A comparison of gut microbiomes provides clues into GI symptoms in Sanfilippo

13 Sep 2024

A team of researchers and clinicians in Spain has studied if differences in the microorganisms that live in the digestive tract, known as the gut microbiome, can help to understand gastrointestinal (GI) symptoms in Sanfilippo.

GI disturbances are common in people with Sanfilippo, who can experience chronic or recurrent non-infectious diarrhoea and/or constipation. As noted in the Global Consensus Clinical Care Guidelines for Sanfilippo, GI symptoms are among the early signs of the disease and may also worsen behavioural symptoms, sleep disturbance, pain and distress. All of these symptoms affect quality of life for the affected individual and their family.

There are some known drivers of GI disturbances, including diet, infection or antibiotic treatment; but these alone cannot explain the GI symptoms and the variation seen between patients. A deeper understanding of why these symptoms develop, including the role of the gut microbiome, is needed.

In this study, the team explored why two 12- and 13-year-old siblings with Sanfilippo type A have different GI symptoms, with one experiencing recurrent diarrhoea. This is despite the siblings sharing the same Sanfilippo genetic variant and the same diet. Each sibling’s gut microbiome was compared, along with the gut microbiomes of four age-matched healthy volunteers on a restriction-free diet.

The children with Sanfilippo had higher fecal heparan sulfate (HS) levels than the healthy volunteers. HS is the complex sugar that builds up in the disease, so this result is expected. However, fecal HS levels differed between the siblings: the child with the worse GI symptoms had nearly double the concentration of HS in their stool.

By analysing the bacteria in the fecal matter, the researchers found a lower microbiome diversity in the siblings with Sanfilippo. There were also differences in the abundance of bacterial families between the siblings. The clearest difference was in one group of bacteria known as Bacteroides.

Interestingly, some Bacteroides bacteria can use HS as an energy source. The researchers found the sibling with worse GI symptoms had lower levels of Bacteroides bacteria and the bacterial genes required to break down HS.

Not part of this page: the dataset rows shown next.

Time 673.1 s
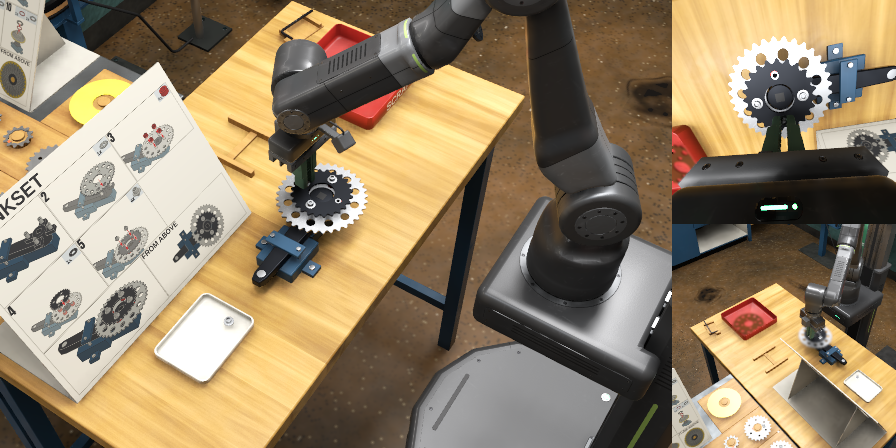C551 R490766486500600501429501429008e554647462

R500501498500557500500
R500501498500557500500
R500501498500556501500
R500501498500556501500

The team reviewed the siblings’ current treatment regimes and found only the sibling with worse GI symptoms was prescribed an antipsychotic drug called levomepromazine. They exposed a type of Bacteroides bacteria to this drug and found bacterial growth was inhibited. They suggest the drug may contribute to the lowered Bacteroides levels, leading to more HS in the gut and worse GI symptoms in the sibling.

While this study only references the findings in one set of siblings and cannot be generalised to all people with Sanfilippo, it does highlight the need for further investigation into the microbiome and potential drug side effects in Sanfilippo syndrome. Prescriptions and their side effects should always be discussed with the child’s clinical team, with treatments modified only under medical supervision. 

Funding for the study included grants from  Fundación Mutua Madrileña, Instituto de Salud Carlos III and the European Union.